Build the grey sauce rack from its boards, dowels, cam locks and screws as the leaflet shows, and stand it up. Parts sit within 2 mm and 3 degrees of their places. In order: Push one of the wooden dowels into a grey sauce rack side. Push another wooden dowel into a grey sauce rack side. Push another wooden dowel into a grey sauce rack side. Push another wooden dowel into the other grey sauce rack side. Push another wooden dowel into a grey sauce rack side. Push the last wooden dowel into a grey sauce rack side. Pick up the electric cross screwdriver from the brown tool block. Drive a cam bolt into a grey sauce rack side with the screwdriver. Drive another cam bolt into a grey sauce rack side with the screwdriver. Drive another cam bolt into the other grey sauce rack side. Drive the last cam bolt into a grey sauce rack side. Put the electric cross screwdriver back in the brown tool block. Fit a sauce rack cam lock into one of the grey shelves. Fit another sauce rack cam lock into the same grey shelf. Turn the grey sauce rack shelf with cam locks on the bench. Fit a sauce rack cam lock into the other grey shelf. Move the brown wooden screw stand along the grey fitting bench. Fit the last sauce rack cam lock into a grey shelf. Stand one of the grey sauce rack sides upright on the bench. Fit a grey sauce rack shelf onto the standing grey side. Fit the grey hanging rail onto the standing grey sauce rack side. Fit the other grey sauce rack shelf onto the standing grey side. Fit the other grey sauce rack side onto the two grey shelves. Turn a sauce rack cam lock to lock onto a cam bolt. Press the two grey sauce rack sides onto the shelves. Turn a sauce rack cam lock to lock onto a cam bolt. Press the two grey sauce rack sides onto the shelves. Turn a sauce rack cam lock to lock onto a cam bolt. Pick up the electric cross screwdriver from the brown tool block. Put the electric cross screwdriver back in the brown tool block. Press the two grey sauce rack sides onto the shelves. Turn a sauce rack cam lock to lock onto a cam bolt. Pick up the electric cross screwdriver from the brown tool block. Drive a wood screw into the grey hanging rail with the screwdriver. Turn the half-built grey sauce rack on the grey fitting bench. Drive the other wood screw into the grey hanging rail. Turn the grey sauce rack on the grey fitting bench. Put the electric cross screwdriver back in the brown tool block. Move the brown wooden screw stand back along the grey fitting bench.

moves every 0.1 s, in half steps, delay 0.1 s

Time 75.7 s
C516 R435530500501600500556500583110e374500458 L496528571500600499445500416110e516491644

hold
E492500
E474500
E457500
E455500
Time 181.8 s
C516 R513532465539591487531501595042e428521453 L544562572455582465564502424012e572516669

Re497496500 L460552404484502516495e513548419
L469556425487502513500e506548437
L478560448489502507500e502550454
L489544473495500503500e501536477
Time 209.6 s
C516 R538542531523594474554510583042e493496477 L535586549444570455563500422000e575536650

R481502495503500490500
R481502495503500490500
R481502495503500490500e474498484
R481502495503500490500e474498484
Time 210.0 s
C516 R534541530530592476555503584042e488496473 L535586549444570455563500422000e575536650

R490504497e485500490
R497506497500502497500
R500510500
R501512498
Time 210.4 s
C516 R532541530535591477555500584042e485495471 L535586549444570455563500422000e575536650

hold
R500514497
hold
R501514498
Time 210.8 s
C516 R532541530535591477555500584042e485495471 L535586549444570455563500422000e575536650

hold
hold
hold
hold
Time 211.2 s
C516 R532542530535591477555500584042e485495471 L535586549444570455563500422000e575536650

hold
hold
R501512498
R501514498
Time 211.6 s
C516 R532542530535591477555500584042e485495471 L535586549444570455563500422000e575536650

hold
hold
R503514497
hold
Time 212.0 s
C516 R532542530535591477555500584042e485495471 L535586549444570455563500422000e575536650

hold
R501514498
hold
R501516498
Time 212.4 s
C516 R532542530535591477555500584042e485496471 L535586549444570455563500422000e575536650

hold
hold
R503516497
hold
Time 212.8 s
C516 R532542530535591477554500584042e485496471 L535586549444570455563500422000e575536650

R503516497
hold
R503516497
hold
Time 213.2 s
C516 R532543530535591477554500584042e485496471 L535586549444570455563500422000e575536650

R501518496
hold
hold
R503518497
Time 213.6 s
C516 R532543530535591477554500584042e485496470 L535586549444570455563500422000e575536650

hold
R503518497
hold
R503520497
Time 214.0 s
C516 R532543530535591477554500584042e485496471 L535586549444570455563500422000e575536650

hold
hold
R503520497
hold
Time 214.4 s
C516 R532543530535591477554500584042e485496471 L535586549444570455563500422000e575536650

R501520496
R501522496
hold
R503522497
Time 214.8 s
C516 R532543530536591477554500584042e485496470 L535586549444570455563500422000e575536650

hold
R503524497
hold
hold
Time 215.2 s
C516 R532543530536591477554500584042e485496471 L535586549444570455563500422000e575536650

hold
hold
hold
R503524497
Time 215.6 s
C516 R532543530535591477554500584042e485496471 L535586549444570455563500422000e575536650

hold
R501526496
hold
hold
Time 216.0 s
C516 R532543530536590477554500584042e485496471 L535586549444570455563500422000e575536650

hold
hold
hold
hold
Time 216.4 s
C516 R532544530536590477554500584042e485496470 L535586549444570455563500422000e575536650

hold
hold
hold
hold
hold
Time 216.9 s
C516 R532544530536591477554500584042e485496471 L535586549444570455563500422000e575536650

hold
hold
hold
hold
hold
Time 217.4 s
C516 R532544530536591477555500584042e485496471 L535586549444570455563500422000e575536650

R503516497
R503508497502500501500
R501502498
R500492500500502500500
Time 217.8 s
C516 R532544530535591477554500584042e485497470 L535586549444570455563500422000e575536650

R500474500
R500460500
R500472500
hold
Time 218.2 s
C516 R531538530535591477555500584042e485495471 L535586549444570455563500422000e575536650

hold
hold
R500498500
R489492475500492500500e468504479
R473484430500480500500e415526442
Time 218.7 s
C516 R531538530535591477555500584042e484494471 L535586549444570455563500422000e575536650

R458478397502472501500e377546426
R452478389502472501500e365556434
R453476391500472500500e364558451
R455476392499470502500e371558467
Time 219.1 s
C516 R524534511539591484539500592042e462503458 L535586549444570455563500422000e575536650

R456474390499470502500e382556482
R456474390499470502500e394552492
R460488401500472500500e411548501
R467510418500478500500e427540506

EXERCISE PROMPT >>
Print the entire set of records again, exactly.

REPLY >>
Build the grey sauce rack from its boards, dowels, cam locks and screws as the leaflet shows, and stand it up. Parts sit within 2 mm and 3 degrees of their places. In order: Push one of the wooden dowels into a grey sauce rack side. Push another wooden dowel into a grey sauce rack side. Push another wooden dowel into a grey sauce rack side. Push another wooden dowel into the other grey sauce rack side. Push another wooden dowel into a grey sauce rack side. Push the last wooden dowel into a grey sauce rack side. Pick up the electric cross screwdriver from the brown tool block. Drive a cam bolt into a grey sauce rack side with the screwdriver. Drive another cam bolt into a grey sauce rack side with the screwdriver. Drive another cam bolt into the other grey sauce rack side. Drive the last cam bolt into a grey sauce rack side. Put the electric cross screwdriver back in the brown tool block. Fit a sauce rack cam lock into one of the grey shelves. Fit another sauce rack cam lock into the same grey shelf. Turn the grey sauce rack shelf with cam locks on the bench. Fit a sauce rack cam lock into the other grey shelf. Move the brown wooden screw stand along the grey fitting bench. Fit the last sauce rack cam lock into a grey shelf. Stand one of the grey sauce rack sides upright on the bench. Fit a grey sauce rack shelf onto the standing grey side. Fit the grey hanging rail onto the standing grey sauce rack side. Fit the other grey sauce rack shelf onto the standing grey side. Fit the other grey sauce rack side onto the two grey shelves. Turn a sauce rack cam lock to lock onto a cam bolt. Press the two grey sauce rack sides onto the shelves. Turn a sauce rack cam lock to lock onto a cam bolt. Press the two grey sauce rack sides onto the shelves. Turn a sauce rack cam lock to lock onto a cam bolt. Pick up the electric cross screwdriver from the brown tool block. Put the electric cross screwdriver back in the brown tool block. Press the two grey sauce rack sides onto the shelves. Turn a sauce rack cam lock to lock onto a cam bolt. Pick up the electric cross screwdriver from the brown tool block. Drive a wood screw into the grey hanging rail with the screwdriver. Turn the half-built grey sauce rack on the grey fitting bench. Drive the other wood screw into the grey hanging rail. Turn the grey sauce rack on the grey fitting bench. Put the electric cross screwdriver back in the brown tool block. Move the brown wooden screw stand back along the grey fitting bench.

moves every 0.1 s, in half steps, delay 0.1 s

Time 75.7 s
C516 R435530500501600500556500583110e374500458 L496528571500600499445500416110e516491644

hold
E492500
E474500
E457500
E455500
Time 181.8 s
C516 R513532465539591487531501595042e428521453 L544562572455582465564502424012e572516669

Re497496500 L460552404484502516495e513548419
L469556425487502513500e506548437
L478560448489502507500e502550454
L489544473495500503500e501536477
Time 209.6 s
C516 R538542531523594474554510583042e493496477 L535586549444570455563500422000e575536650

R481502495503500490500
R481502495503500490500
R481502495503500490500e474498484
R481502495503500490500e474498484
Time 210.0 s
C516 R534541530530592476555503584042e488496473 L535586549444570455563500422000e575536650

R490504497e485500490
R497506497500502497500
R500510500
R501512498
Time 210.4 s
C516 R532541530535591477555500584042e485495471 L535586549444570455563500422000e575536650

hold
R500514497
hold
R501514498
Time 210.8 s
C516 R532541530535591477555500584042e485495471 L535586549444570455563500422000e575536650

hold
hold
hold
hold
Time 211.2 s
C516 R532542530535591477555500584042e485495471 L535586549444570455563500422000e575536650

hold
hold
R501512498
R501514498
Time 211.6 s
C516 R532542530535591477555500584042e485495471 L535586549444570455563500422000e575536650

hold
hold
R503514497
hold
Time 212.0 s
C516 R532542530535591477555500584042e485495471 L535586549444570455563500422000e575536650

hold
R501514498
hold
R501516498
Time 212.4 s
C516 R532542530535591477555500584042e485496471 L535586549444570455563500422000e575536650

hold
hold
R503516497
hold
Time 212.8 s
C516 R532542530535591477554500584042e485496471 L535586549444570455563500422000e575536650

R503516497
hold
R503516497
hold
Time 213.2 s
C516 R532543530535591477554500584042e485496471 L535586549444570455563500422000e575536650

R501518496
hold
hold
R503518497
Time 213.6 s
C516 R532543530535591477554500584042e485496470 L535586549444570455563500422000e575536650

hold
R503518497
hold
R503520497
Time 214.0 s
C516 R532543530535591477554500584042e485496471 L535586549444570455563500422000e575536650

hold
hold
R503520497
hold
Time 214.4 s
C516 R532543530535591477554500584042e485496471 L535586549444570455563500422000e575536650

R501520496
R501522496
hold
R503522497
Time 214.8 s
C516 R532543530536591477554500584042e485496470 L535586549444570455563500422000e575536650

hold
R503524497
hold
hold
Time 215.2 s
C516 R532543530536591477554500584042e485496471 L535586549444570455563500422000e575536650

hold
hold
hold
R503524497
Time 215.6 s
C516 R532543530535591477554500584042e485496471 L535586549444570455563500422000e575536650

hold
R501526496
hold
hold
Time 216.0 s
C516 R532543530536590477554500584042e485496471 L535586549444570455563500422000e575536650

hold
hold
hold
hold
Time 216.4 s
C516 R532544530536590477554500584042e485496470 L535586549444570455563500422000e575536650

hold
hold
hold
hold
hold
Time 216.9 s
C516 R532544530536591477554500584042e485496471 L535586549444570455563500422000e575536650

hold
hold
hold
hold
hold
Time 217.4 s
C516 R532544530536591477555500584042e485496471 L535586549444570455563500422000e575536650

R503516497
R503508497502500501500
R501502498
R500492500500502500500
Time 217.8 s
C516 R532544530535591477554500584042e485497470 L535586549444570455563500422000e575536650

R500474500
R500460500
R500472500
hold
Time 218.2 s
C516 R531538530535591477555500584042e485495471 L535586549444570455563500422000e575536650

hold
hold
R500498500
R489492475500492500500e468504479
R473484430500480500500e415526442
Time 218.7 s
C516 R531538530535591477555500584042e484494471 L535586549444570455563500422000e575536650

R458478397502472501500e377546426
R452478389502472501500e365556434
R453476391500472500500e364558451
R455476392499470502500e371558467
Time 219.1 s
C516 R524534511539591484539500592042e462503458 L535586549444570455563500422000e575536650

R456474390499470502500e382556482
R456474390499470502500e394552492
R460488401500472500500e411548501
R467510418500478500500e427540506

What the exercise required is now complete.